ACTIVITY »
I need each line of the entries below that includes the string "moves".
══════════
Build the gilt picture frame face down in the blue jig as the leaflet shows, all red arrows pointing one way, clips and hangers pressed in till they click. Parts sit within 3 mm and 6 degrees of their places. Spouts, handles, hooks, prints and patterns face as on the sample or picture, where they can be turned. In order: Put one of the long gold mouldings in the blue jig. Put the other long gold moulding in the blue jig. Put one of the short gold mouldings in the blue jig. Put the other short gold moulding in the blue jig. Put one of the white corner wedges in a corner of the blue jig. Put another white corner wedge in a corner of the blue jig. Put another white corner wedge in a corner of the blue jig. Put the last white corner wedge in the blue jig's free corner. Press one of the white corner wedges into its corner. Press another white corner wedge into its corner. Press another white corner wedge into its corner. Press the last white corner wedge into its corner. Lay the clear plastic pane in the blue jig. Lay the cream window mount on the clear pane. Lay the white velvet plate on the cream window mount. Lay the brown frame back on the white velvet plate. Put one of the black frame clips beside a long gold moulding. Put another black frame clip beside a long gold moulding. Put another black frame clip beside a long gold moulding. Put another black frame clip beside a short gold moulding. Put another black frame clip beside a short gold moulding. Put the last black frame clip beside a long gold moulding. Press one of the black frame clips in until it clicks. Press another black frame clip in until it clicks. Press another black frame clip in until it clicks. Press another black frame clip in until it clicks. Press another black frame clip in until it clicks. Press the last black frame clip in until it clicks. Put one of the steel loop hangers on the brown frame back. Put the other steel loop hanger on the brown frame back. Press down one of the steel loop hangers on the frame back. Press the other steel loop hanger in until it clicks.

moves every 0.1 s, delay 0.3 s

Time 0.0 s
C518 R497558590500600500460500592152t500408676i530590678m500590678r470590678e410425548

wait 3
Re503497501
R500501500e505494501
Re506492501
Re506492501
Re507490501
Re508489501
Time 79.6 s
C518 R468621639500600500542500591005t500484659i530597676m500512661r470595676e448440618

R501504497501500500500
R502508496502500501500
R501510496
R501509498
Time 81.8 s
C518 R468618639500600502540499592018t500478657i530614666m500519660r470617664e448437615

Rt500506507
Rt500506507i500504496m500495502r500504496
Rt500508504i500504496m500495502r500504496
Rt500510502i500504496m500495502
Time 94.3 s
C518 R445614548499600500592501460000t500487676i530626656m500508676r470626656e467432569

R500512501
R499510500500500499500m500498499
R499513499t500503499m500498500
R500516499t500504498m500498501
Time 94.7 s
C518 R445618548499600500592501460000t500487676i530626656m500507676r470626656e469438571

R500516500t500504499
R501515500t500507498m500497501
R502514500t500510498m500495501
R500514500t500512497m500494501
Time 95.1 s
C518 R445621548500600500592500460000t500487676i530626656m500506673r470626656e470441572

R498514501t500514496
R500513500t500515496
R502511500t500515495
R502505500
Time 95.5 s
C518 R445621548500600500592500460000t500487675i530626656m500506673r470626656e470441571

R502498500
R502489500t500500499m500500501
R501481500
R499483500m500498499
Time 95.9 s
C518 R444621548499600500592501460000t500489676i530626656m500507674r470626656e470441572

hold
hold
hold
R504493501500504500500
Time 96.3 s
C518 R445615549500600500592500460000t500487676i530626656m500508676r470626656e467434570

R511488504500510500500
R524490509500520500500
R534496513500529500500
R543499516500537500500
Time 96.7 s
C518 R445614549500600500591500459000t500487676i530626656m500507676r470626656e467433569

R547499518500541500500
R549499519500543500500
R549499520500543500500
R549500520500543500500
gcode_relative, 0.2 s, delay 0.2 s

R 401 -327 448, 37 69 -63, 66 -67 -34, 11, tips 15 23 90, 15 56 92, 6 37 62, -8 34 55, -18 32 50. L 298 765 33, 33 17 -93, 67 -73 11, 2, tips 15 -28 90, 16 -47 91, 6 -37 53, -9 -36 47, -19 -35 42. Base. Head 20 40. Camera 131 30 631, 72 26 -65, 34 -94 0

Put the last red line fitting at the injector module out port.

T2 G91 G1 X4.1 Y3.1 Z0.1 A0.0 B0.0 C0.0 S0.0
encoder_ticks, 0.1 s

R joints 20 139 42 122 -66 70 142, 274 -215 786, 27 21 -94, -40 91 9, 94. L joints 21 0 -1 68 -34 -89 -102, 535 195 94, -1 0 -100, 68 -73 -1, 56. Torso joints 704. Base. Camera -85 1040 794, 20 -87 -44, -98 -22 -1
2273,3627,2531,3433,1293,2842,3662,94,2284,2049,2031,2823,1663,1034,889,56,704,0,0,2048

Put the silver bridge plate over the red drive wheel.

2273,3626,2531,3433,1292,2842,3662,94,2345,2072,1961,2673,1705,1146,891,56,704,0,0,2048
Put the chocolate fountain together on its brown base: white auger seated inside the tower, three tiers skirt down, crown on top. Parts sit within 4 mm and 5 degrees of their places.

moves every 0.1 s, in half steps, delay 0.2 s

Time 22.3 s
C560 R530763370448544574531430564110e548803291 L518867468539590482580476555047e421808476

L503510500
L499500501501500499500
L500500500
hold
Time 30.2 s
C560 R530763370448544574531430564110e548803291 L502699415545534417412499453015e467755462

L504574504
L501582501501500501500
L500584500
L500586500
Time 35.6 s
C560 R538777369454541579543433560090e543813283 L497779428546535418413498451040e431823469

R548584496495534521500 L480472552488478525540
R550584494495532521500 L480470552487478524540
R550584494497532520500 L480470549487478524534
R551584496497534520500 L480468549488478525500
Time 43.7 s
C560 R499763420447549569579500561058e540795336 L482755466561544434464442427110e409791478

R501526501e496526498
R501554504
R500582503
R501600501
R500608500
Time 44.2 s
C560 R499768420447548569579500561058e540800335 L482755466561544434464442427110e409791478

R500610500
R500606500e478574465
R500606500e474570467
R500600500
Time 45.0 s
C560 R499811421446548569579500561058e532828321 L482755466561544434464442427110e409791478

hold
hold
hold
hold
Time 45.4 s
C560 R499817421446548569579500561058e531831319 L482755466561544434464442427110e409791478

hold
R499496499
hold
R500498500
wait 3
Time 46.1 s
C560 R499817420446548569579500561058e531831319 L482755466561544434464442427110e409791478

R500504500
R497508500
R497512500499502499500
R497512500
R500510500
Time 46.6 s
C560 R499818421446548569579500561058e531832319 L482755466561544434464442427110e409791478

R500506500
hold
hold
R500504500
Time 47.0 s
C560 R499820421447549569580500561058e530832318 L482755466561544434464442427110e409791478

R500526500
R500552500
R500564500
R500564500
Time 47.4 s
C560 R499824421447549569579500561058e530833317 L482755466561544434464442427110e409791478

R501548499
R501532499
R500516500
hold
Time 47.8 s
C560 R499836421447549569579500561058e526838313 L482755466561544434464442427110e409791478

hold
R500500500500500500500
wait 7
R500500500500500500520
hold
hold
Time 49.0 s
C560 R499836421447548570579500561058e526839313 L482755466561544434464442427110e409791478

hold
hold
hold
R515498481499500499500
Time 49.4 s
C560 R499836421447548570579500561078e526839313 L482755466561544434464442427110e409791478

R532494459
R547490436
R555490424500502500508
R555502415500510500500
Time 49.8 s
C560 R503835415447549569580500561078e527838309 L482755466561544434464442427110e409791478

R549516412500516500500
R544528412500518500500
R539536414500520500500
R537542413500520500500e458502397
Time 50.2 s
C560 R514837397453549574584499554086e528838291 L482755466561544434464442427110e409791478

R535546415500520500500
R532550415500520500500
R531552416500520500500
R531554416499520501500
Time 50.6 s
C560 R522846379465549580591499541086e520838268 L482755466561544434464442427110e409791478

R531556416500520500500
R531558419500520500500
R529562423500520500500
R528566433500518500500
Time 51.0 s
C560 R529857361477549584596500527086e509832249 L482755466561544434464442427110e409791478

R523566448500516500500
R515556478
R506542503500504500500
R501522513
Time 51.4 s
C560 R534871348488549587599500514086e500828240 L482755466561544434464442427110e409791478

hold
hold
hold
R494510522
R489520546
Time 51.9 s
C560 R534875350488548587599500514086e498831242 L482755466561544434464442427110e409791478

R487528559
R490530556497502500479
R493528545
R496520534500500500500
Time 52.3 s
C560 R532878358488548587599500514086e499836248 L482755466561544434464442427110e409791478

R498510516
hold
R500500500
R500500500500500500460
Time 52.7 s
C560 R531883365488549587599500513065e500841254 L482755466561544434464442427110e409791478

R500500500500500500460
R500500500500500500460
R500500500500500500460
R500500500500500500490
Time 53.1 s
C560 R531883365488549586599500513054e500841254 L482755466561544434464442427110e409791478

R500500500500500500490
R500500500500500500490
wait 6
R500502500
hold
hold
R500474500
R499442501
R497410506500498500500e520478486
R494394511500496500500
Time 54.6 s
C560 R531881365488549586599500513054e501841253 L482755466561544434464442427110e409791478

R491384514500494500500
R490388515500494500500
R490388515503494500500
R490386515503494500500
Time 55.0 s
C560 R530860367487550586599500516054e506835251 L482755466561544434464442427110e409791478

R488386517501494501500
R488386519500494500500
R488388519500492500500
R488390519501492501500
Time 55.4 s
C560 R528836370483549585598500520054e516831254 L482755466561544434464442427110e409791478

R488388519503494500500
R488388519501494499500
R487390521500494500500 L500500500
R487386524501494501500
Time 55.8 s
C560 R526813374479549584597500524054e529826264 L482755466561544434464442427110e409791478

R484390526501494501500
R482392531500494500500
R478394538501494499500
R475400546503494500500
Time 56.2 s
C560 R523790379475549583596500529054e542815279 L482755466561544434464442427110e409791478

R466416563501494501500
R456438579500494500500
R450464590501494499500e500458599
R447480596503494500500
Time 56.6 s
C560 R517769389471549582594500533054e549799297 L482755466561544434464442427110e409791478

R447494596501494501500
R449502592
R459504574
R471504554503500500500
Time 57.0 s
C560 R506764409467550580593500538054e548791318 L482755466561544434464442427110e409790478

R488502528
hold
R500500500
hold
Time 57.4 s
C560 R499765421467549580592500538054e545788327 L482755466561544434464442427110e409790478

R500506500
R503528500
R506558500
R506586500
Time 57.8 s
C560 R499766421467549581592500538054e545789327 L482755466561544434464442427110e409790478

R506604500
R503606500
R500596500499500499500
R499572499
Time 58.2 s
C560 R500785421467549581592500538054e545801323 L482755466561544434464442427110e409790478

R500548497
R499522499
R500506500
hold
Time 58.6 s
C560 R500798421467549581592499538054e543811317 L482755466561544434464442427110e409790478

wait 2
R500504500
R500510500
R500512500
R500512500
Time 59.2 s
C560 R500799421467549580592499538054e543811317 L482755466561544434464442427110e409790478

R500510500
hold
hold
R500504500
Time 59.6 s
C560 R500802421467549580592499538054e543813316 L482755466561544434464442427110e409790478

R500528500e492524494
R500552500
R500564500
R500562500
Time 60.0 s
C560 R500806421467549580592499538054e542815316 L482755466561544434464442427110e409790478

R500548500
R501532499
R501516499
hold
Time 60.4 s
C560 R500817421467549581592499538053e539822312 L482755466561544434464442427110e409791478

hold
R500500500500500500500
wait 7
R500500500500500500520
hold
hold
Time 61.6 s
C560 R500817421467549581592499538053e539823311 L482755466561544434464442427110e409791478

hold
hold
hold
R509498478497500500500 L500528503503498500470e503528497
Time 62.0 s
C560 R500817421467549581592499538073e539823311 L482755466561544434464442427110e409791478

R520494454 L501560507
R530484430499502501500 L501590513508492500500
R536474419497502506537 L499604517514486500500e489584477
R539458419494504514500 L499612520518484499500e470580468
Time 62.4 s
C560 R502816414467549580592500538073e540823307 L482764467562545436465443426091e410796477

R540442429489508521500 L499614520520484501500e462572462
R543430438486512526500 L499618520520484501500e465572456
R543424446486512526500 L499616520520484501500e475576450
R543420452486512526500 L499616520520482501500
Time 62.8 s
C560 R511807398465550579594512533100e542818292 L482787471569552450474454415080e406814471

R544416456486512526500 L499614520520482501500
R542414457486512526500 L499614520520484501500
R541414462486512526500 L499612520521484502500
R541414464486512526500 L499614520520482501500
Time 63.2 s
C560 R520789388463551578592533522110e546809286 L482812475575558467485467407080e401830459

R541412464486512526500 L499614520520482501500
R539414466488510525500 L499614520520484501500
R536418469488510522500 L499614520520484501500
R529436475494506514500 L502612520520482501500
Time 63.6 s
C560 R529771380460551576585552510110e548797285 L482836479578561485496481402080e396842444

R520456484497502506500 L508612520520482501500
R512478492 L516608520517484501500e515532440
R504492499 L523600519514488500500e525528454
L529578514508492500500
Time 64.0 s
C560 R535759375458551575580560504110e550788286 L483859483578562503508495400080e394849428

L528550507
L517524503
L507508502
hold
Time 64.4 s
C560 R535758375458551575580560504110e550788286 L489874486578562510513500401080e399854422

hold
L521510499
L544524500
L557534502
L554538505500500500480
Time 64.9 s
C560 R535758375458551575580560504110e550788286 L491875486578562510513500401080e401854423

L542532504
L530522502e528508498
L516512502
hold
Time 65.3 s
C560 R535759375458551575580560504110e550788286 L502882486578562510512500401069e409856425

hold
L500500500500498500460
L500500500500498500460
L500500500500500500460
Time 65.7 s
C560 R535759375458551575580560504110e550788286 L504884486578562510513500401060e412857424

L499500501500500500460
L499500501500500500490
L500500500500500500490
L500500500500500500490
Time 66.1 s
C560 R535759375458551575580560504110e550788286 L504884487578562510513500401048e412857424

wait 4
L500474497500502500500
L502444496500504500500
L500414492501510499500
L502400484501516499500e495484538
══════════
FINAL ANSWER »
moves every 0.1 s, delay 0.3 s
moves every 0.1 s, in half steps, delay 0.2 s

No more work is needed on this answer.